Socialist Students says:

  • Fund our education, take the wealth off the super-rich! We need the resources necessary for the education we deserve and for the pay and conditions our lecturers need
  • We need fighting democratic student organisations that can mobilise students around actions to fight for our education
  • For democratic control of our education, with curriculums, policies and how schools are run decided democratically by representatives of students, staff and the local community

College students fight back – fully fund our education

Adam Gillman, Socialist Students national organiser

Further education is in massive crisis. Teachers and staff leaving, courses cut, high class sizes – the list goes on. Students face a cost-of-living crisis, unable to afford high transport costs and expensive food.

Afterwards, there is the prospect of crisis-ridden university education with mountains of student debt, or low-paid insecure work. Adult college learners have to pay sometimes as much as thousands to study.

Facing what can feel like it’s going to be an increasingly bleak future, stressed from exams, many students face mental health crisis, not helped by the terrible state of mental health services.

Further education has been underfunded for decades. Between 2010 and 2020, per pupil funding fell by 14% in colleges, and 28% in school sixth forms.

Further education faces a shortfall of £400 million. The Labour government has proposed a plan for £300 million, £100 million short, and way less than what’s actually needed for our education.
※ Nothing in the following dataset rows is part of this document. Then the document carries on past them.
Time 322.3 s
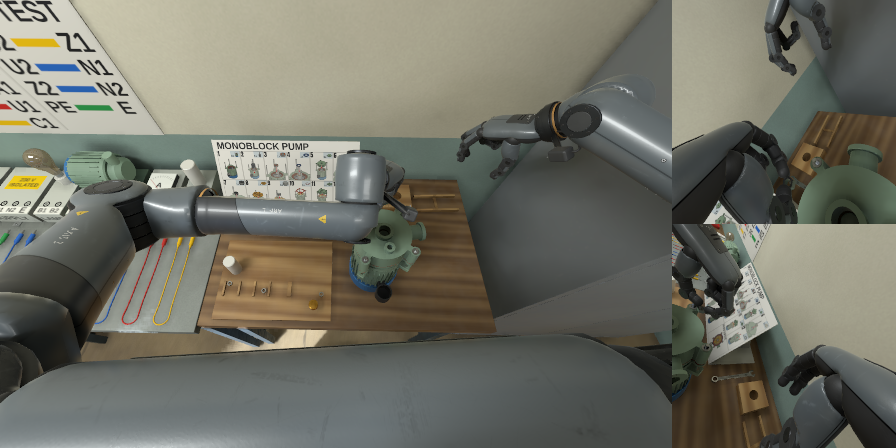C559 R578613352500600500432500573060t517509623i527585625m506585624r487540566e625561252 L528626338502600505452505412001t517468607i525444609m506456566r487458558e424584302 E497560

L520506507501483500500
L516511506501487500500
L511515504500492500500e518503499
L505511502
This is only the beginning. Unless we fight back and win, more attacks will come.

Job cuts

We can’t rule out mass job cuts, like what’s taking place at universities, where uni bosses have already announced over 5,000 job cuts this year.

The University and College Union (UCU), which organises college staff, has launched the ‘New Deal for FE’ campaign, fighting for more funding for further education, and better pay and conditions for staff. UCU is also opposing uni cuts with the ‘Stop the cuts: Fund higher education now’ campaign.

Students and young people should fight alongside the trade unions for properly funded, free education.

FE colleges are typically managed by education trusts, run as if they are businesses, with highly paid executives and board members. Students sit exams run by privatised exam boards too.

Socialist Students calls for colleges, as well as exam boards and all aspects of education, to be brought into democratic public ownership, with elected bodies of staff and students having control.

We fight for every step forward for students to get organised and fight back, including by developing and building student unions in colleges. Existing student unions typically have very limited democratic structures, shackled by college management. But every opportunity should be grasped to put forward what is needed.

The strike wave showed that by fighting back, we can win. When hundreds of thousands of teachers went on strike, they forced the government to give them a pay rise.

And students can fight back too. In London, Pimlico Sixth Form College students went on strike to protest racist uniform rules, and against removing black history month from the curriculum.

Hundreds of thousands of students and young people have come to the streets against the horrific genocidal attacks launched against the Palestinians. This led to the sacking of right-wing racist Tory home secretary Suella Braverman.

We’ve won before

During the Covid crisis, school and college student protests forced the Tories to back down on their plans to downgrade the exam grades for working-class students.

We can fight and win funding for our colleges too. That means fighting for a political alternative to Keir Starmer’s Labour – a democratic trade union-based mass workers’ party that fights for fully funded free education, against all the attacks on young and working-class people.


Funding Not Fees

Socialist Students is organising lobbies of our local MPs, to see where they stand on education funding, and whether they plan to actually represent us against this Labour government.

Will they join our movement for free, fully funded education, demand that big business foots the bill, not students and workers? Or will they stay silent, as this government destroys our lives and futures?